Le Palazzo Rocca Contarini Corfù est une merveille de palais vénitien, idéalement situé entre le Grand Canal et celui de San Trovaso. Dans son extérieur et son intérieur se distinguent admirablement marbres, jardins, fresques de plafonds et escalier monumental. L’idée que Jim Dine expose, lors de la Biennale de Venise, ses œuvres récentes dans un tel site peut sembler étrange. Né dans l’Ohio en 1935, Dine est célèbre pour ses compositions vibrantes de couleurs où, dès les années 1960, il incorpore des objets – la plupart souvent des outils, la figure de Pinocchio, des cœurs ou des visages vus de face, traités avec de larges gestes.
L’atmosphère s’installe dès le jardin avec de grands vases en bronze garnis de marteaux, de tenailles et de lames. Le titre de l’exposition, « Dog on the Forge », est inscrit en lettres de bronze sur le manche tordu d’un marteau de charpentier de plus de quatre mètres de long, également en bronze. On ne peut s’empêcher de se demander comment Dine et ses œuvres s’adaptent à cet endroit a priori incompatible.
« C’est un défi », répond l’artiste. « Lorsque mes peintures sont arrivées de mon atelier, elles semblaient complètement différentes : comme si elles étaient faites pour le palais. J’ai été très surpris. » C’est une surprise partagée par le visiteur. Au rez-de-chaussée, où les plafonds sont relativement bas et les murs dénudés, de petites peintures de visages semblent parfaitement à l’aise ; de même pour les très grandes dans la galerie noble, à l’étage, où elles se marient bien avec les éléments décoratifs et les fresques allégoriques.
Un attachement à l’art ancien.
Jim Dine veut souligner qu’il a fait plusieurs séjours à Venise et y a exposé ses œuvres à plusieurs reprises. Cependant, la primauté pour lui réside dans son lien profond avec l’art ancien. Il est souvent classé comme un artiste pop, en raison de l’utilisation d’outils dans ses peintures. Toutefois, Dine insiste sur le fait qu’il n’a aucun lien avec la culture pop. Contrairement à ses contemporains tels que Warhol, Lichtenstein et Rosenquist, qui ont puisé les éléments de leur style dans la culture bourgeoise, Dine est issu d’un milieu ouvrier. Arrivé à New York, Dine était davantage attiré par l’œuvre d’artistes tels que Matisse, Bonnard et Picasso, plutôt que par des symboles de la culture pop tels que Coca Cola. Lorsque De Kooning l’a appelé un « vrai peintre », cela l’a conforté dans son aspiration artistique.
Dine évite largement de faire référence à l’art pop dans ses propos.
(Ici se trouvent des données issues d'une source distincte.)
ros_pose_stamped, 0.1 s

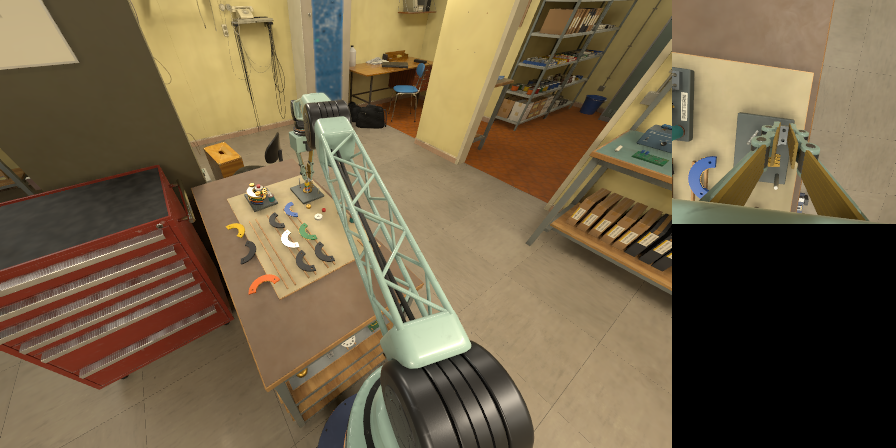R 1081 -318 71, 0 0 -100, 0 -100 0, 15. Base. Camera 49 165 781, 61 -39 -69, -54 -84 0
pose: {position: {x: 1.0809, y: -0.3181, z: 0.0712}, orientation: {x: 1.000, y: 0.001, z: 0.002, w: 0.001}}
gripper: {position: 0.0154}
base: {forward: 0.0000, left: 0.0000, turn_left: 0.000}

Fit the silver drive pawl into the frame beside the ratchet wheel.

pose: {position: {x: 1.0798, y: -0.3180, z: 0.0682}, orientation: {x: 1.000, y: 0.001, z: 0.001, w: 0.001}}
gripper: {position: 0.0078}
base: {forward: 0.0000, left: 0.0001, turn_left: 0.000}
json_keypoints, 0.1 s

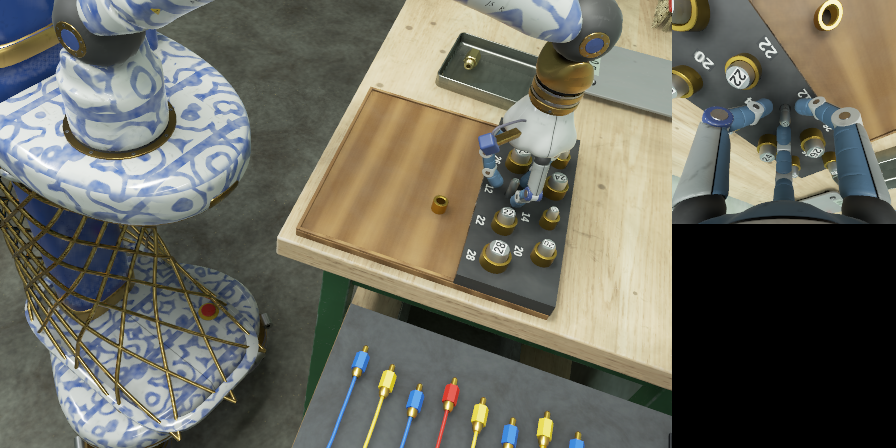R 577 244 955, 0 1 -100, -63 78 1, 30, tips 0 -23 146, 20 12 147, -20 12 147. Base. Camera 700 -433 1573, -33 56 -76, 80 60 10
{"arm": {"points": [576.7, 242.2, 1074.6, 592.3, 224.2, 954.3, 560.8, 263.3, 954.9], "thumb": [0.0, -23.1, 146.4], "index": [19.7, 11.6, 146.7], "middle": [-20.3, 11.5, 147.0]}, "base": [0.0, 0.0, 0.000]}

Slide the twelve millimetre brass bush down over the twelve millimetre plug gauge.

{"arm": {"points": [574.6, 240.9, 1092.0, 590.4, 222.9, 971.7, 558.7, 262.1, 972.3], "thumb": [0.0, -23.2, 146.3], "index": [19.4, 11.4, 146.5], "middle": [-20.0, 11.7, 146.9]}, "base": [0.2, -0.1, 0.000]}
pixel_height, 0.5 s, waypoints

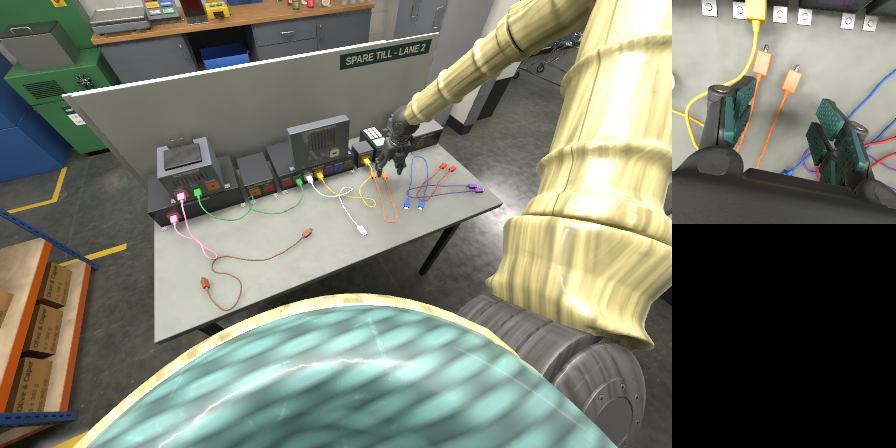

Il est davantage intéressé par son expérience à Rome, il y a six ans, où il a passé l’hiver et obtenu la permission d’utiliser une petite église comme studio. La présence de sculptures dans cette église l’a incité à produire des dessins des œuvres, quatre desquels sont présentés ici. Il a élaboré ces grands croquis à la fois dans l’église et dans son studio à Montrouge. Dine mentionne qu’il pourrait encore retravailler ces dessins, une logique qu’il applique également à ses peintures, dont la réalisation nécessite un temps considérable. Il poursuit inlassablement son travail sur ces dernières, poursuivant une perfection inatteignable.